Napoleon had been defeated for the first time since Acre ten years before, and for only the fourth time in his career so far. (The relatively minor Bassano and Caldiero battles had both taken place in November 1796.) His total losses were estimated at between 20,000 and 23,000 killed and wounded and 3,000 captured, but only 3 guns had been lost, testament to the discipline of the retreat. Austrian losses were similar, with 19,000 killed and wounded, though only 700 captured.35 Napoleon’s bulletin the next day, which admitted only to 4,100 killed and wounded, referred to the battle of Aspern-Essling as ‘a new memorial to the glory and inflexible firmness of the French army’ – which was as close as he could come to an admission of defeat. Later he would claim that when Lannes regained consciousness he had said: ‘Within an hour you will have lost him who dies with the glory and conviction of having been and being your best friend’, a grammatical construction unlikely to have leaped to the mind of a man who had just had one leg amputated and might have been about to lose the other.36

As the Austrians were claiming to have won the battle of Aspern, Napoleon made Masséna the Prince of Essling, although Masséna hadn’t set foot there during the battle. In Paris, the prefecture of police was ordered to put up posters asking Parisians to light up their front rooms to celebrate the victory.37 Yet on the morning of May 23 the bridge linking Lobau with the northern bank was dismantled, and the island was turned into a fortress. That evening, exhausted French soldiers sat down to a dinner of horseflesh, which Marbot recalled was ‘cooked in cuirasses and seasoned with gunpowder’ instead of pepper. Provisions and ammunition were taken to Lobau by boat, the wounded were sent to Vienna, field hospitals were set up and new, stronger bridges were built and protected by stakes driven into the riverbed.

Gangrene set into Lannes’ leg and it took him nine days to die. Napoleon visited him twice daily, and arrived to see him moments after he had expired.38 His valet Louis Constant found the Emperor shortly afterwards in his quarters, ‘seated immobile, mute, and staring into space, in front of his hastily prepared meal.
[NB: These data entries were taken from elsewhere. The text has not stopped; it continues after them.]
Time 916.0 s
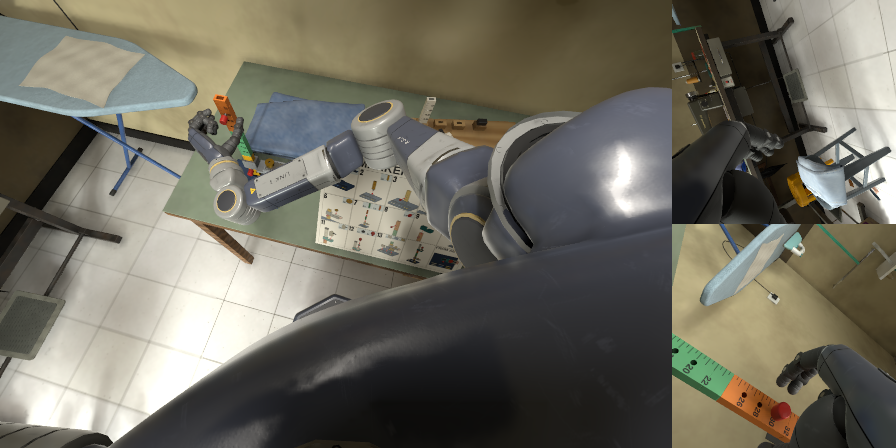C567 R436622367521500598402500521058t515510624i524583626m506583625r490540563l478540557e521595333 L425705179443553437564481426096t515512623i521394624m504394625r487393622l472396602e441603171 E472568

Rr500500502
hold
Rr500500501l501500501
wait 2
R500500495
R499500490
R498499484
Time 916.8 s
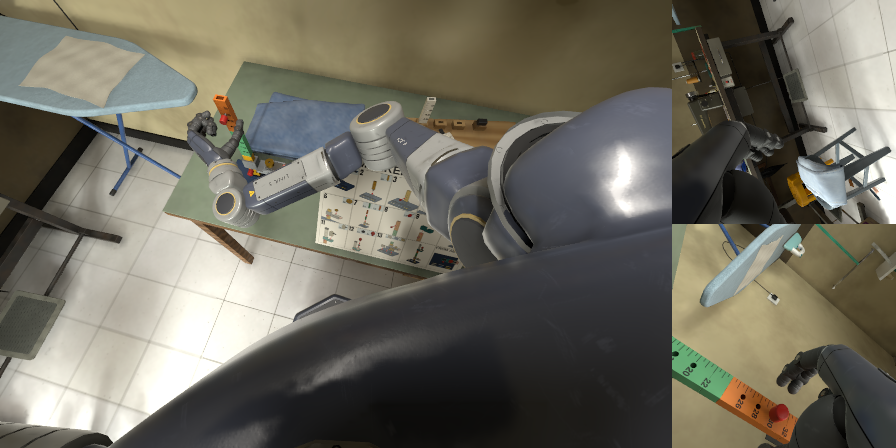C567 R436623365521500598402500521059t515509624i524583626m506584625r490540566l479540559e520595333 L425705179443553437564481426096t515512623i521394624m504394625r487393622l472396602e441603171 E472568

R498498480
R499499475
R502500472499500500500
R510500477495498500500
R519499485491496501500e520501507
Napoleon’s eyes were inundated with tears; they multiplied and fell silently into his soup.’39 Napoleon’s anguish is confirmed by the accounts of Ségur, Las Cases, Pelet, Marbot, Lejeune and Savary.* Both Constant and Napoleon’s pharmacist, Cadet de Gassicourt, claimed that Lannes had berated the Emperor for his ambition, but Marbot, Savary and Pelet vehemently denied it.40 Today Lannes lies in caverne XXII of the Panthéon, in a coffin draped with the tricolour, under nine flags hanging from walls covered with the names of his battles. ‘The loss of the Duke of Montebello, who died this morning, has grieved me much,’ Napoleon wrote to Josephine on May 31. ‘So everything ends!!! Adieu, my love; if you can do anything toward consoling the Marshal’s poor widow, do it.’41

 • • •

‘I was right not to count on allies like those,’ Napoleon told Savary of the Russians in early June,

what could be worse if I hadn’t made peace with Russia? And what advantage do I get from their alliance, if they aren’t capable of ensuring peace in Germany? It is more likely that they would have been against me if a remnant of human respect hadn’t prevented them from betraying right away the sworn faith; let’s not be abused: they all have a rendezvous on my grave, but they don’t dare to gather there . . . It’s not an alliance I have here; I’ve been duped.42

By the time Napoleon returned to Schönbrunn Palace on June 5 the goodwill of Tilsit, more or less maintained at Erfurt, had been seriously damaged.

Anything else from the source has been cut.